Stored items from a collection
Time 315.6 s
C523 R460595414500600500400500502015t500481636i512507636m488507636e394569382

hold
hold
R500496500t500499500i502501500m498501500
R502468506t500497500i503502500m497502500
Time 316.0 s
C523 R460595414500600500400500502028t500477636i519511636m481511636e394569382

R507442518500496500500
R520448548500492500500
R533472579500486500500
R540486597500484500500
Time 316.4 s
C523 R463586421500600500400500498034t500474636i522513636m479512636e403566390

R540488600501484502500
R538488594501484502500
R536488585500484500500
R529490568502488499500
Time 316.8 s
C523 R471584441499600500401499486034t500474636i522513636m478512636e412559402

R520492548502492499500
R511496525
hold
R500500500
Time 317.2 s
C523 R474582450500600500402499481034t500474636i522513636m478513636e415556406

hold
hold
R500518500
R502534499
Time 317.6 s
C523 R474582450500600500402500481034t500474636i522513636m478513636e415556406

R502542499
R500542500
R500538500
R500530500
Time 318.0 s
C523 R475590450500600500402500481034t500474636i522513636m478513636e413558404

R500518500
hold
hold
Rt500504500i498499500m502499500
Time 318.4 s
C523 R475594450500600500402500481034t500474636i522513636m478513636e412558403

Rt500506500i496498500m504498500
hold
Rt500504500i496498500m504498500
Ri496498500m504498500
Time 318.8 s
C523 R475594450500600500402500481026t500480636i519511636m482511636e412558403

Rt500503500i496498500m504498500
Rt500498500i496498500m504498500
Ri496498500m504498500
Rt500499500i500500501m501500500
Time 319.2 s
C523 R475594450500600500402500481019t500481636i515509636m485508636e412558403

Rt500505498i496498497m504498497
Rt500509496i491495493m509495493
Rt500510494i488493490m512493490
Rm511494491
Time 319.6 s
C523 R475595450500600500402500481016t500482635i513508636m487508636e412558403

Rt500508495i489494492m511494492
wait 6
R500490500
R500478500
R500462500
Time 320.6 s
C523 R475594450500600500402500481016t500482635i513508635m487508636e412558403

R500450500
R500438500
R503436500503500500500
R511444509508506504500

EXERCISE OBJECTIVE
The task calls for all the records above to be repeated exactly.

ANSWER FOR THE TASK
Time 315.6 s
C523 R460595414500600500400500502015t500481636i512507636m488507636e394569382

hold
hold
R500496500t500499500i502501500m498501500
R502468506t500497500i503502500m497502500
Time 316.0 s
C523 R460595414500600500400500502028t500477636i519511636m481511636e394569382

R507442518500496500500
R520448548500492500500
R533472579500486500500
R540486597500484500500
Time 316.4 s
C523 R463586421500600500400500498034t500474636i522513636m479512636e403566390

R540488600501484502500
R538488594501484502500
R536488585500484500500
R529490568502488499500
Time 316.8 s
C523 R471584441499600500401499486034t500474636i522513636m478512636e412559402

R520492548502492499500
R511496525
hold
R500500500
Time 317.2 s
C523 R474582450500600500402499481034t500474636i522513636m478513636e415556406

hold
hold
R500518500
R502534499
Time 317.6 s
C523 R474582450500600500402500481034t500474636i522513636m478513636e415556406

R502542499
R500542500
R500538500
R500530500
Time 318.0 s
C523 R475590450500600500402500481034t500474636i522513636m478513636e413558404

R500518500
hold
hold
Rt500504500i498499500m502499500
Time 318.4 s
C523 R475594450500600500402500481034t500474636i522513636m478513636e412558403

Rt500506500i496498500m504498500
hold
Rt500504500i496498500m504498500
Ri496498500m504498500
Time 318.8 s
C523 R475594450500600500402500481026t500480636i519511636m482511636e412558403

Rt500503500i496498500m504498500
Rt500498500i496498500m504498500
Ri496498500m504498500
Rt500499500i500500501m501500500
Time 319.2 s
C523 R475594450500600500402500481019t500481636i515509636m485508636e412558403

Rt500505498i496498497m504498497
Rt500509496i491495493m509495493
Rt500510494i488493490m512493490
Rm511494491
Time 319.6 s
C523 R475595450500600500402500481016t500482635i513508636m487508636e412558403

Rt500508495i489494492m511494492
wait 6
R500490500
R500478500
R500462500
Time 320.6 s
C523 R475594450500600500402500481016t500482635i513508635m487508636e412558403

R500450500
R500438500
R503436500503500500500
R511444509508506504500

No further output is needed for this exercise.